Crítica de Lovely Molly
Bastante errática, por no decir desastrosa, ha sido la carrera del director Eduardo Sánchez desde que debutara en el largo, bien acompañado de Daniel Myrick, hace ya más de doce años. Normal, que tu primera película sea un icono del terror moderno (para bien, para mal, lo que sea) del tamaño de El proyecto de la bruja de Blair invoca sobre uno un akelarre de miradas que revolotean como meigas entre la expectación y la sed de sangre. Cuando uno revoluciona el patio de butacas como lo hizo este señor lo normal es que la gente le odie y le ame sin esperar a que les den motivos para lo uno y lo otro. Al final, la Gran Promesa resultó un pequeño bluff y al día siguiente, con sus autoexploits y el estiramiento de su propio chicle, ya nadie se acordó de él. Y nadie prestó apenas atención a sus Alterado y Seventh Moon más que para despreciarlos con un aire de suficiencia, me temo, bastante justificado.
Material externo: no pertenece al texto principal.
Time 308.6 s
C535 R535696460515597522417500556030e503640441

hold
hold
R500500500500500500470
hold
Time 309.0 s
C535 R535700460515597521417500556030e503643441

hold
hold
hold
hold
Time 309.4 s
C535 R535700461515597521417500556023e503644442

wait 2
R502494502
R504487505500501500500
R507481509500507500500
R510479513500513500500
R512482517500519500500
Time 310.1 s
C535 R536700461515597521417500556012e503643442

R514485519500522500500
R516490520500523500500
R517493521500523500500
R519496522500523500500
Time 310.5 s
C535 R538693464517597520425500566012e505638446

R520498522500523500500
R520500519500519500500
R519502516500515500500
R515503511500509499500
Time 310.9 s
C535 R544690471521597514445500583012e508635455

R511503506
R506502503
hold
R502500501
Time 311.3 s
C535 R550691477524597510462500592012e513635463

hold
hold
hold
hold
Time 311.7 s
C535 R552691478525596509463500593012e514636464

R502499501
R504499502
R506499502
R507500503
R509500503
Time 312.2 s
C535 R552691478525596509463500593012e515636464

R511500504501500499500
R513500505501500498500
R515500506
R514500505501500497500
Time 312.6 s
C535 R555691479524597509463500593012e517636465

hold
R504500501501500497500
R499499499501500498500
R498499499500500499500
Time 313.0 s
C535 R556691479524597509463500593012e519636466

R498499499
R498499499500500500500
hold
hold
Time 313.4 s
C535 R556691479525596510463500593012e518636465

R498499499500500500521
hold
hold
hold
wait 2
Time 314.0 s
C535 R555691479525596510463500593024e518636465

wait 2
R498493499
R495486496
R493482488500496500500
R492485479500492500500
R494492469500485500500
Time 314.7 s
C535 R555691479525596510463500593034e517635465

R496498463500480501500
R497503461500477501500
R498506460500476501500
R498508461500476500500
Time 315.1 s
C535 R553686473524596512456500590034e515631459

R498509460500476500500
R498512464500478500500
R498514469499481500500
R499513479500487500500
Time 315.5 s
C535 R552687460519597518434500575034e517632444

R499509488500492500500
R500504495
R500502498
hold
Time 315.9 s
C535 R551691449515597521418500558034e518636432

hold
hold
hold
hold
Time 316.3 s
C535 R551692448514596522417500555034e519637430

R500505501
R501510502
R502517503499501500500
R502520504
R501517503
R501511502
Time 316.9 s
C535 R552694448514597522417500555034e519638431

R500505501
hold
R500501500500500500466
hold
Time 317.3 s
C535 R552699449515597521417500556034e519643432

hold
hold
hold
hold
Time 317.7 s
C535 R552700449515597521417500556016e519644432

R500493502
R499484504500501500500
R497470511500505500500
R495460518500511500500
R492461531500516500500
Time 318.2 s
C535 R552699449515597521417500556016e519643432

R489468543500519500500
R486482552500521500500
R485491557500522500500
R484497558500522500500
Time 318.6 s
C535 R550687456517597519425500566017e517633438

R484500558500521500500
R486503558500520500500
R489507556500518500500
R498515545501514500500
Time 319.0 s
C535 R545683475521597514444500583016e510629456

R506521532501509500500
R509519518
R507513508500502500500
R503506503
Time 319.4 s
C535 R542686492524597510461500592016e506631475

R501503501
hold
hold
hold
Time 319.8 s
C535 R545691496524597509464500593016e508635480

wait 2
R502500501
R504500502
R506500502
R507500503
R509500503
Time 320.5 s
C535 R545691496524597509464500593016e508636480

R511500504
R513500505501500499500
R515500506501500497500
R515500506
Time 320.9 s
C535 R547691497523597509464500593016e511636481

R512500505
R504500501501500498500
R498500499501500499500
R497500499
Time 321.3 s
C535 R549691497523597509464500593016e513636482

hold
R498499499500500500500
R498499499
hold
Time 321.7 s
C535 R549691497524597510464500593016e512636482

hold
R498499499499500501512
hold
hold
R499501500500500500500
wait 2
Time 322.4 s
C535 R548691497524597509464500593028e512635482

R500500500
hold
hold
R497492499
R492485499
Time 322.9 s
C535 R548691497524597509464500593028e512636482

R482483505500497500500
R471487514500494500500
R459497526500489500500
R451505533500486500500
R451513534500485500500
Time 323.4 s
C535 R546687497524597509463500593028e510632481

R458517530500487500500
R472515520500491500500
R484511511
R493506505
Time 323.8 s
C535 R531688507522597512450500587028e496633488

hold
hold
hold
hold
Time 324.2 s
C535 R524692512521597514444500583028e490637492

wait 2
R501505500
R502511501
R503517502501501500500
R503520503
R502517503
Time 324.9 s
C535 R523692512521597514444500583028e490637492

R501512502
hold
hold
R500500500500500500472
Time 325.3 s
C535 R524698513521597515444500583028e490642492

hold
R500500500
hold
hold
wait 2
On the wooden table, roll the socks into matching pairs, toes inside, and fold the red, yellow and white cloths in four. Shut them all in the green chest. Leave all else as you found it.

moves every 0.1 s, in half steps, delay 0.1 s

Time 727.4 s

Ahora, Sánchez regresa con un cuarto intento y la lección, parece, aún por aprender. No es que fuéramos a esperar que el chico de la noche a la mañana hubiera encontrado el Shambhala del cine de espanto para haber regresado iluminado y con la habilidad para renovar el género y darnos la dosis de buena mierda que pedimos periódicamente. Pero, en fin, ya sabéis, sí que lo esperábamos. Maldita sea, claro que lo esperábamos. No porque fuera él, sino porque, en el fondo, nos temíamos que un profesional de sus características nos enchufara un nuevo escalón en su proceso de mero autoordeñado. Pero la teta sigue siendo la misma y ya está seca. Aunque Lovely Molly tenga bonitas curvas, en el fondo la persona es la misma.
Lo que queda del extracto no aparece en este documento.